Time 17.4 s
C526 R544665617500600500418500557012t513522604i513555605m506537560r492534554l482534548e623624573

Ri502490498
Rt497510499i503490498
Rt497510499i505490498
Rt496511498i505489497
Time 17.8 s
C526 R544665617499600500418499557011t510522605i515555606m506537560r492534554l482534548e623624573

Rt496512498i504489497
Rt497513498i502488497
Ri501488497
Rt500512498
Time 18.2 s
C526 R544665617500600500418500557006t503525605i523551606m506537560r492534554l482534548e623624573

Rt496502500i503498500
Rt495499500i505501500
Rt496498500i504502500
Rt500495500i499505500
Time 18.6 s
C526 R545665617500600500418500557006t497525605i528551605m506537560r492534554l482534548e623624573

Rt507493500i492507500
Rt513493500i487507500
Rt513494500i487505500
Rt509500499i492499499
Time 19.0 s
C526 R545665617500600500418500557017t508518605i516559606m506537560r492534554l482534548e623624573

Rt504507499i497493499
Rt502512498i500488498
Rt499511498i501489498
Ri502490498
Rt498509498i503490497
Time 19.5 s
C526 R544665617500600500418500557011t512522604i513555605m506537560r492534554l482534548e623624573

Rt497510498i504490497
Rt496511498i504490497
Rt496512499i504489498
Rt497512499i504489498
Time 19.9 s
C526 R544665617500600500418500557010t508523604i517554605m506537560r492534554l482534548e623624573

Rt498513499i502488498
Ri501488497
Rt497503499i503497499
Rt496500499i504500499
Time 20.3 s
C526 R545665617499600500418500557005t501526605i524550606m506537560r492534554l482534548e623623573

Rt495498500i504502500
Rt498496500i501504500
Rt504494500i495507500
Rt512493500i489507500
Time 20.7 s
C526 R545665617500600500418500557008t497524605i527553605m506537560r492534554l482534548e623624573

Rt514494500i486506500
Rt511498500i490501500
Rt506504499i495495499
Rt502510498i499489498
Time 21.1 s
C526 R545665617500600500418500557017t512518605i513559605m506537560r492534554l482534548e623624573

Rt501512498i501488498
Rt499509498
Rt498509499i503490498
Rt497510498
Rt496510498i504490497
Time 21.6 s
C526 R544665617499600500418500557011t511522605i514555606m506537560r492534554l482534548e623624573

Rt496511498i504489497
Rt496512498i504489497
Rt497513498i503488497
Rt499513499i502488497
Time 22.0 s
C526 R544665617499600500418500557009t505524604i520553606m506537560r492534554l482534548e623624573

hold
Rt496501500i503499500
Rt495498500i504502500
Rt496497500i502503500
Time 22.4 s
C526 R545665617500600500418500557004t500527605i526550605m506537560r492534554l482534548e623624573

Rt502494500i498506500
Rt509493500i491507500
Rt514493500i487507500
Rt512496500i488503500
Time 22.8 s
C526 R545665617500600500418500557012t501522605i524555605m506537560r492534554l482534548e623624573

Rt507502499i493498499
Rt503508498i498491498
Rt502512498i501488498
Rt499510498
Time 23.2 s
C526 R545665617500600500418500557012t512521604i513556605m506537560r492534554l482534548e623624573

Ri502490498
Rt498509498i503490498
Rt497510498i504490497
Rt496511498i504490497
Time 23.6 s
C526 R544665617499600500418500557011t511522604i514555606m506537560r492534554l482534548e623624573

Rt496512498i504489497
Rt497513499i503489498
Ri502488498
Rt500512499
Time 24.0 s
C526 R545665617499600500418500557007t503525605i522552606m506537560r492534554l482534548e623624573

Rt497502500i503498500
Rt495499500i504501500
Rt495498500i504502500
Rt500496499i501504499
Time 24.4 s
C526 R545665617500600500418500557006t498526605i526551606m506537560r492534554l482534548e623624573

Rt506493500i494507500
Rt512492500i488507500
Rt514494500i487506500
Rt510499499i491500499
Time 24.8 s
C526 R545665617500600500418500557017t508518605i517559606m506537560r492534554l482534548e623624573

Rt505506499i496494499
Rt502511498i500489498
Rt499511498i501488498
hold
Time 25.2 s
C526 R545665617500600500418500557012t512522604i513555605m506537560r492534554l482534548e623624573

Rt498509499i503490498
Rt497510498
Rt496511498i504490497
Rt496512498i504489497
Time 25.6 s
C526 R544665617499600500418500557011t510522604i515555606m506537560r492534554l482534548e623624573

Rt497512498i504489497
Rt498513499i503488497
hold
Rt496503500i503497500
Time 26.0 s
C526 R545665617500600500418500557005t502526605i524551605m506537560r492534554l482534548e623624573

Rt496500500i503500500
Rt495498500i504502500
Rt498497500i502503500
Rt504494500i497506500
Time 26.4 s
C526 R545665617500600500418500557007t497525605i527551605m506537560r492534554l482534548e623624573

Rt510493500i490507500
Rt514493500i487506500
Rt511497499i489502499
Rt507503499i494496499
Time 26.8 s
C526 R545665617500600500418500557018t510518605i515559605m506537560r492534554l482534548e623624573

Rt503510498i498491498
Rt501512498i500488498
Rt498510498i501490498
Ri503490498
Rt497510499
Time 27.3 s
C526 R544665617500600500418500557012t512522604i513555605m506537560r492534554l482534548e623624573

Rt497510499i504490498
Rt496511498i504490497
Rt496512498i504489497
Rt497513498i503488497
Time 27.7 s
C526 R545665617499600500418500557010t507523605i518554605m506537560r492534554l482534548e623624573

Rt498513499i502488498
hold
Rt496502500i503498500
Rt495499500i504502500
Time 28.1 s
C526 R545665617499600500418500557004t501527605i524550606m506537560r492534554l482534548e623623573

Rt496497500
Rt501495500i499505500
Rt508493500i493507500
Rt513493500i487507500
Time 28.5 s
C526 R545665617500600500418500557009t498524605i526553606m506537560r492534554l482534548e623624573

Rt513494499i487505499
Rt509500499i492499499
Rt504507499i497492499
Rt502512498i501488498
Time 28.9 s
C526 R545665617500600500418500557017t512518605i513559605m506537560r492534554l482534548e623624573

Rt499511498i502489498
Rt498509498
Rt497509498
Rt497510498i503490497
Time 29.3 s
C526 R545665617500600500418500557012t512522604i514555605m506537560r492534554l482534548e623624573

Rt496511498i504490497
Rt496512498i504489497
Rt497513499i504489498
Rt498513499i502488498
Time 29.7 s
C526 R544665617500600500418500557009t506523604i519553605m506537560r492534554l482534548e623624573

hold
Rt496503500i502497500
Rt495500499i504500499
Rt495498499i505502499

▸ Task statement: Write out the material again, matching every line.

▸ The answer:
Time 17.4 s
C526 R544665617500600500418500557012t513522604i513555605m506537560r492534554l482534548e623624573

Ri502490498
Rt497510499i503490498
Rt497510499i505490498
Rt496511498i505489497
Time 17.8 s
C526 R544665617499600500418499557011t510522605i515555606m506537560r492534554l482534548e623624573

Rt496512498i504489497
Rt497513498i502488497
Ri501488497
Rt500512498
Time 18.2 s
C526 R544665617500600500418500557006t503525605i523551606m506537560r492534554l482534548e623624573

Rt496502500i503498500
Rt495499500i505501500
Rt496498500i504502500
Rt500495500i499505500
Time 18.6 s
C526 R545665617500600500418500557006t497525605i528551605m506537560r492534554l482534548e623624573

Rt507493500i492507500
Rt513493500i487507500
Rt513494500i487505500
Rt509500499i492499499
Time 19.0 s
C526 R545665617500600500418500557017t508518605i516559606m506537560r492534554l482534548e623624573

Rt504507499i497493499
Rt502512498i500488498
Rt499511498i501489498
Ri502490498
Rt498509498i503490497
Time 19.5 s
C526 R544665617500600500418500557011t512522604i513555605m506537560r492534554l482534548e623624573

Rt497510498i504490497
Rt496511498i504490497
Rt496512499i504489498
Rt497512499i504489498
Time 19.9 s
C526 R544665617500600500418500557010t508523604i517554605m506537560r492534554l482534548e623624573

Rt498513499i502488498
Ri501488497
Rt497503499i503497499
Rt496500499i504500499
Time 20.3 s
C526 R545665617499600500418500557005t501526605i524550606m506537560r492534554l482534548e623623573

Rt495498500i504502500
Rt498496500i501504500
Rt504494500i495507500
Rt512493500i489507500
Time 20.7 s
C526 R545665617500600500418500557008t497524605i527553605m506537560r492534554l482534548e623624573

Rt514494500i486506500
Rt511498500i490501500
Rt506504499i495495499
Rt502510498i499489498
Time 21.1 s
C526 R545665617500600500418500557017t512518605i513559605m506537560r492534554l482534548e623624573

Rt501512498i501488498
Rt499509498
Rt498509499i503490498
Rt497510498
Rt496510498i504490497
Time 21.6 s
C526 R544665617499600500418500557011t511522605i514555606m506537560r492534554l482534548e623624573

Rt496511498i504489497
Rt496512498i504489497
Rt497513498i503488497
Rt499513499i502488497
Time 22.0 s
C526 R544665617499600500418500557009t505524604i520553606m506537560r492534554l482534548e623624573

hold
Rt496501500i503499500
Rt495498500i504502500
Rt496497500i502503500
Time 22.4 s
C526 R545665617500600500418500557004t500527605i526550605m506537560r492534554l482534548e623624573

Rt502494500i498506500
Rt509493500i491507500
Rt514493500i487507500
Rt512496500i488503500
Time 22.8 s
C526 R545665617500600500418500557012t501522605i524555605m506537560r492534554l482534548e623624573

Rt507502499i493498499
Rt503508498i498491498
Rt502512498i501488498
Rt499510498
Time 23.2 s
C526 R545665617500600500418500557012t512521604i513556605m506537560r492534554l482534548e623624573

Ri502490498
Rt498509498i503490498
Rt497510498i504490497
Rt496511498i504490497
Time 23.6 s
C526 R544665617499600500418500557011t511522604i514555606m506537560r492534554l482534548e623624573

Rt496512498i504489497
Rt497513499i503489498
Ri502488498
Rt500512499
Time 24.0 s
C526 R545665617499600500418500557007t503525605i522552606m506537560r492534554l482534548e623624573

Rt497502500i503498500
Rt495499500i504501500
Rt495498500i504502500
Rt500496499i501504499
Time 24.4 s
C526 R545665617500600500418500557006t498526605i526551606m506537560r492534554l482534548e623624573

Rt506493500i494507500
Rt512492500i488507500
Rt514494500i487506500
Rt510499499i491500499
Time 24.8 s
C526 R545665617500600500418500557017t508518605i517559606m506537560r492534554l482534548e623624573

Rt505506499i496494499
Rt502511498i500489498
Rt499511498i501488498
hold
Time 25.2 s
C526 R545665617500600500418500557012t512522604i513555605m506537560r492534554l482534548e623624573

Rt498509499i503490498
Rt497510498
Rt496511498i504490497
Rt496512498i504489497
Time 25.6 s
C526 R544665617499600500418500557011t510522604i515555606m506537560r492534554l482534548e623624573

Rt497512498i504489497
Rt498513499i503488497
hold
Rt496503500i503497500
Time 26.0 s
C526 R545665617500600500418500557005t502526605i524551605m506537560r492534554l482534548e623624573

Rt496500500i503500500
Rt495498500i504502500
Rt498497500i502503500
Rt504494500i497506500
Time 26.4 s
C526 R545665617500600500418500557007t497525605i527551605m506537560r492534554l482534548e623624573

Rt510493500i490507500
Rt514493500i487506500
Rt511497499i489502499
Rt507503499i494496499
Time 26.8 s
C526 R545665617500600500418500557018t510518605i515559605m506537560r492534554l482534548e623624573

Rt503510498i498491498
Rt501512498i500488498
Rt498510498i501490498
Ri503490498
Rt497510499
Time 27.3 s
C526 R544665617500600500418500557012t512522604i513555605m506537560r492534554l482534548e623624573

Rt497510499i504490498
Rt496511498i504490497
Rt496512498i504489497
Rt497513498i503488497
Time 27.7 s
C526 R545665617499600500418500557010t507523605i518554605m506537560r492534554l482534548e623624573

Rt498513499i502488498
hold
Rt496502500i503498500
Rt495499500i504502500
Time 28.1 s
C526 R545665617499600500418500557004t501527605i524550606m506537560r492534554l482534548e623623573

Rt496497500
Rt501495500i499505500
Rt508493500i493507500
Rt513493500i487507500
Time 28.5 s
C526 R545665617500600500418500557009t498524605i526553606m506537560r492534554l482534548e623624573

Rt513494499i487505499
Rt509500499i492499499
Rt504507499i497492499
Rt502512498i501488498
Time 28.9 s
C526 R545665617500600500418500557017t512518605i513559605m506537560r492534554l482534548e623624573

Rt499511498i502489498
Rt498509498
Rt497509498
Rt497510498i503490497
Time 29.3 s
C526 R545665617500600500418500557012t512522604i514555605m506537560r492534554l482534548e623624573

Rt496511498i504490497
Rt496512498i504489497
Rt497513499i504489498
Rt498513499i502488498
Time 29.7 s
C526 R544665617500600500418500557009t506523604i519553605m506537560r492534554l482534548e623624573

hold
Rt496503500i502497500
Rt495500499i504500499
Rt495498499i505502499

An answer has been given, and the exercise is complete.